It is interesting that zEDIII with TMG or alum adjuvant evoked both Th1 and Th2 types of IgGs and cytokines, suggesting the induction of specific and potent balanced humoral and cellular immune responses with a Th2 bias in immunized mice. These results are not totally unexpected, as studies with flavivirus antigens showed that TMG and alum tends to induce a Th2 type-biased responses [25]. Generally, Th1 response is more preferable for treating viral infection, however, the evidence of protective immunity provided by DNA and inactivated virus-based vaccine formulated with alum - a Th2-biased adjuvant, suggests a Th2-biased response is also just effective.

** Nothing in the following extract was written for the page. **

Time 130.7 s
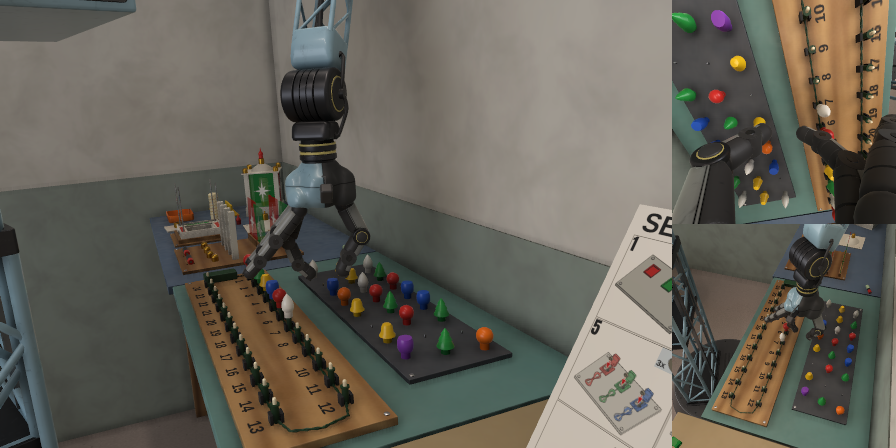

In our vaccination regime, the protective titer was reached after the delivery of zEDIII boost, suggesting this formulation may gave a lower immunogenicity than that of the inactivated ZIKV in spite of the relatively high dosage of the zEDIII antigen [20]. This is not unexpected because it has been observed that soluble protein-based subunit vaccines, especially those formulated with sub-optimal adjuvants, generally have relatively lower immunogenicity than those based on inactivated or live-attenuated viruses [26]. Further experiments are warranted to identify more immunogenic zEDIII-based antigen formats such as zEDIII-presenting virus-like particles (VLPs) and the optimal adjuvant to enhance the potency of zEDIII so that protective immunity can be provided with a minimal amount of zEDIII dosage and minimal number of antigen delivery. Further study of the protective potency in animal models especially with the optimized form of zEDIII antigen and adjuvant combination is also warranted in the future. The current construct of zEDIII carries a His tag for facile purification. Although the His tag is a short and poorly immunogenic sequence [27], its attachment to zEDIII might interfere with the immunogenicity of zEDIII or raise concerns for His tag-specific immunogenicity if the current zEDIII construct were used for human applications. Even though no His-tagged vaccine has been licensed for human use, vaccine candidates with His tag have successfully made through Phase I and Phase II clinical trials, showing no safety concerns [28]. We project that the aforementioned EDIII optimization process for enhancing its immunogenicity will lead to zEDIII-displaying formats (e.g. VLPs) that eliminate the need of the His tag for purification, as well as enhance the potency of the zEDIII antigen so that it will be safe and potent enough for potential human applications.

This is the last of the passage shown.